The gap between martech capabilities and B2B reality
We’re all excited about martech and its constant improvements that enhance our campaigns. However, B2B marketing practices have evolved dramatically in recent years, often outpacing the capabilities of martech tools.
I enjoyed Eric Dates’ recent MarTech article, “How the Salesforce Lead Object broke B2B marketing (and how to fix it).” He makes a strong case that structuring Salesforce — and most CRMs — around leads is inherently flawed.
Dates emphasizes the need to move beyond campaigns targeting individuals and instead focus on influencing at the account level. He rightly points out that because different stakeholders have varying degrees of influence over buying decisions, the more effective approach is to map out these relationships. A cohesive campaign that engages most stakeholders is far more effective than a fragmented strategy catering to individuals separately.
Is the account at the right level?
The lead model does not reflect the reality of B2B purchases. For high-involvement purchases, typically subject to the scrutiny of a buying committee, the idea that a single lead drives the sale is just wrong.
Change your thinking: In addition to mapping relationships between the different members of a buying committee — or decision-making unit — you have to understand the role of each member.
Some buying committee members will initiate the purchase, others as gatekeepers, influencers, financial controllers or approvers. Each stakeholder views a proposal through their own lens, shaped by their role and personal motivations for approving or rejecting the deal. Your marketing must address these varied expectations.
Mapping the buying committee and marketing to them is always more effective than targeting individual leads. Many committee members may never take actions like filling out a form for a content offer and, therefore, may never become leads. However, they still play a crucial role in the decision-making.
Dig deeper: Why buyer groups matter in B2B demand gen and how to target them
Companies are inconsistent when making buying decisions
If you’ve ever tried to sell to large enterprises, you’ll quickly realize that they rarely act as a single, homogenous unit. Countries fight for independence, groups within an organization build fiefdoms and design teams assert their importance. The result is that the company doesn’t act as a single entity.
Anyone who has sold to a large, multi-site, or multinational enterprise has had one of the customer’s locations that is incredibly loyal to your brand, but another only buys your competitor. Simply put, disparate teams within the same company don’t always behave like one account.

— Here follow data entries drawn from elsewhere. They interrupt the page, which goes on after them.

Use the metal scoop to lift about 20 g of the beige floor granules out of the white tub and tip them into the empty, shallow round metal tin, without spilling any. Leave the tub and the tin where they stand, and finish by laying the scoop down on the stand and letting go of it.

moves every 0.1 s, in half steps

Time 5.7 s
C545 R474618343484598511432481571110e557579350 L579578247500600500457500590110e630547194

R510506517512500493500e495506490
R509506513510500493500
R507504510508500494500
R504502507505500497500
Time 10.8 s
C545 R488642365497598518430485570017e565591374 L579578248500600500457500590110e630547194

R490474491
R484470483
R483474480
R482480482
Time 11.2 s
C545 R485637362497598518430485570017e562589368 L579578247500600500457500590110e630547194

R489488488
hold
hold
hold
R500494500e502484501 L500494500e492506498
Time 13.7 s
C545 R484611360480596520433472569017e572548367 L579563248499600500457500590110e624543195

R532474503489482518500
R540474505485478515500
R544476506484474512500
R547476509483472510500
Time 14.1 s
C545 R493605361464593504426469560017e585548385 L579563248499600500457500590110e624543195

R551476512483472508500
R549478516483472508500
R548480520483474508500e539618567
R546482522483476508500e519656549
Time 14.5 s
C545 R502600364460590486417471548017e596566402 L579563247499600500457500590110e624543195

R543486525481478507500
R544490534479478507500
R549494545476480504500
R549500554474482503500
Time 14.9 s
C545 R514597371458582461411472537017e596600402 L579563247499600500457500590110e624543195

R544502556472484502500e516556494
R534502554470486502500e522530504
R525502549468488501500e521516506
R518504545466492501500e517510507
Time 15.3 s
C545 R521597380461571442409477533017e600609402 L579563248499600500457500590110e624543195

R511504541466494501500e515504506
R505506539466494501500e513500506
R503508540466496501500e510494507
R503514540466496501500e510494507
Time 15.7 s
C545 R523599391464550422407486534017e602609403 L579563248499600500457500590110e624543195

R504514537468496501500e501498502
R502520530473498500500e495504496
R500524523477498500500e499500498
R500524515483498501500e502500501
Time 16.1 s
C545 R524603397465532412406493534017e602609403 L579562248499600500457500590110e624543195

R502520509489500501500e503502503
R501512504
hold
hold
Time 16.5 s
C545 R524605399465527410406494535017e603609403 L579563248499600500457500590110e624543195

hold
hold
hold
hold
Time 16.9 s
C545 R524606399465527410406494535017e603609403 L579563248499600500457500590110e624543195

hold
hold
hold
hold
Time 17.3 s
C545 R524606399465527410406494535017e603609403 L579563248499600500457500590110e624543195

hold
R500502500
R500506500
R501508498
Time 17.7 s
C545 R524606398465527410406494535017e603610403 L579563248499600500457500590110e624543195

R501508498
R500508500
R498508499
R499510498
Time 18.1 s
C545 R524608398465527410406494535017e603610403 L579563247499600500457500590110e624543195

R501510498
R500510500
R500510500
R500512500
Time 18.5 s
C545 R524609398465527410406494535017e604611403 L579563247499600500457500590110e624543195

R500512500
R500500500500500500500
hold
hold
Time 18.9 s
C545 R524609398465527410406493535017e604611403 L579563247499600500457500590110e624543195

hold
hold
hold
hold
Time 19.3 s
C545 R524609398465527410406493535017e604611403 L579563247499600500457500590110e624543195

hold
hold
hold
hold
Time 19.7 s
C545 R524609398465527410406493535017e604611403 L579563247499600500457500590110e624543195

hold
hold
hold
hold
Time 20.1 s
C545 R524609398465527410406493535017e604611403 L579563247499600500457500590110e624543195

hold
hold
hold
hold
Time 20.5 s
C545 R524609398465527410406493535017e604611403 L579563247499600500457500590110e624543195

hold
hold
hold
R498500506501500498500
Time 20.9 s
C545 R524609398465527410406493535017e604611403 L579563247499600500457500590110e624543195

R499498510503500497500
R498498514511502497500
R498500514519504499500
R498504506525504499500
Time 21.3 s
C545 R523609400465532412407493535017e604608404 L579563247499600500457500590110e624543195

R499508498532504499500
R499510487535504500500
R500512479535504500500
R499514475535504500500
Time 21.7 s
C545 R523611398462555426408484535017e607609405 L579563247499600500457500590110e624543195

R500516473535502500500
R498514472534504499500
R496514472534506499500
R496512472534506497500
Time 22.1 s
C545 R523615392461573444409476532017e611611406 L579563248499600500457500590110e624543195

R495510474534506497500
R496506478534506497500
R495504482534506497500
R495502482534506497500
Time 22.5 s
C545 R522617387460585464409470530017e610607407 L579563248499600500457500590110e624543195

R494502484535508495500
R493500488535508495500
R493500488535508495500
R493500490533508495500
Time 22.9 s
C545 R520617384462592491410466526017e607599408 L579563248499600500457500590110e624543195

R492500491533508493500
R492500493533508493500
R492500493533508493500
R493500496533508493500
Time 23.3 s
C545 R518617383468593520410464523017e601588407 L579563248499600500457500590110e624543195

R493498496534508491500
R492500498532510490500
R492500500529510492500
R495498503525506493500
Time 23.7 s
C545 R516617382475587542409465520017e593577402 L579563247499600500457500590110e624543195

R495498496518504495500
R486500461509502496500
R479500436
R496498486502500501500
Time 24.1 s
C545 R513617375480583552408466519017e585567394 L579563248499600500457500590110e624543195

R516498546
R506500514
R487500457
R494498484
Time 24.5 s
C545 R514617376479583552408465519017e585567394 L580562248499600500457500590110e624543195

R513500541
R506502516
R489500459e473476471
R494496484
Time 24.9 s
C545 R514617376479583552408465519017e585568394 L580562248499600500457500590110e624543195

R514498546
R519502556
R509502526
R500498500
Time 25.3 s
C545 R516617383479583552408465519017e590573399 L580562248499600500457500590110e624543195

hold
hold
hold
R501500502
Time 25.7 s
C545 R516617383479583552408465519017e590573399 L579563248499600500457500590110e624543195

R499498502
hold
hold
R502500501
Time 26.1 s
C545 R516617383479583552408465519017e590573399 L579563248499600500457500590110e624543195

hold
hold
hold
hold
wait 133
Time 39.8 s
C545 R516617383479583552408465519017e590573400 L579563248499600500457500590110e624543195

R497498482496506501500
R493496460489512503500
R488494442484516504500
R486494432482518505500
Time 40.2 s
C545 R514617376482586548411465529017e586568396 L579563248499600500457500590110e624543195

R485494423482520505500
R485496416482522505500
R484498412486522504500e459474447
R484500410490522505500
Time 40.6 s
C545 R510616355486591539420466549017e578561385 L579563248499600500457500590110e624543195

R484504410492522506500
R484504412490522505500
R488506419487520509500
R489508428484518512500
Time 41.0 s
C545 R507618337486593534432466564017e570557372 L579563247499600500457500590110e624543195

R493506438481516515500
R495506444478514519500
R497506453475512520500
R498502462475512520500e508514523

Buying group marketing beats ABM
No large account will decide consistently at the corporate level. Silos and interest groups within the organization make it ineffective to treat a large enterprise as a single account.
The best companies fragment each account into buying groups. This is not easy, as behavior is the key factor determining what parts of the company fit into each buying group. Some accounts may behave consistently across a single business unit or division, while others may show consistency across a region.
Even when behavior is consistent, individual buying committee members may have different priorities. For example, when selling components to engineers, technical stakeholders may act consistently and prefer reusing existing designs, while others focus solely on price, product availability, or supply chain considerations.
Dig deeper: New ways to identify B2B buying group members
Keeping it simple: The Goldilocks zone
Identifying different buying groups may sound complex and time-consuming, but it’s often straightforward in practice. Whether based on projects, teams, countries or other factors, your sales teams likely know the best way to segment each organization and focus on that target as a buying group rather than an account.
Once implemented, buying group marketing simplifies the accounts you want to influence. While it may not perfectly reflect an account’s actual behavior, it comes closer than other approaches.
On the other hand, chasing individual leads is ineffective because no single person controls the purchase. The decision-making group is too small to represent what the account will do. Overall, the account-level approach is somewhat better but has drawbacks because it’s too big, and large accounts don’t behave consistently.
The key is to develop a buying group model that finds the “just right” balance.
Start your buying group marketing campaigns
We’ve established that leads don’t accurately reflect how your customers buy, yet martech software remains stuck in the lead model. The good news is that building buying groups isn’t much more complicated than targeting at the account level if you have suitable data in your CRM.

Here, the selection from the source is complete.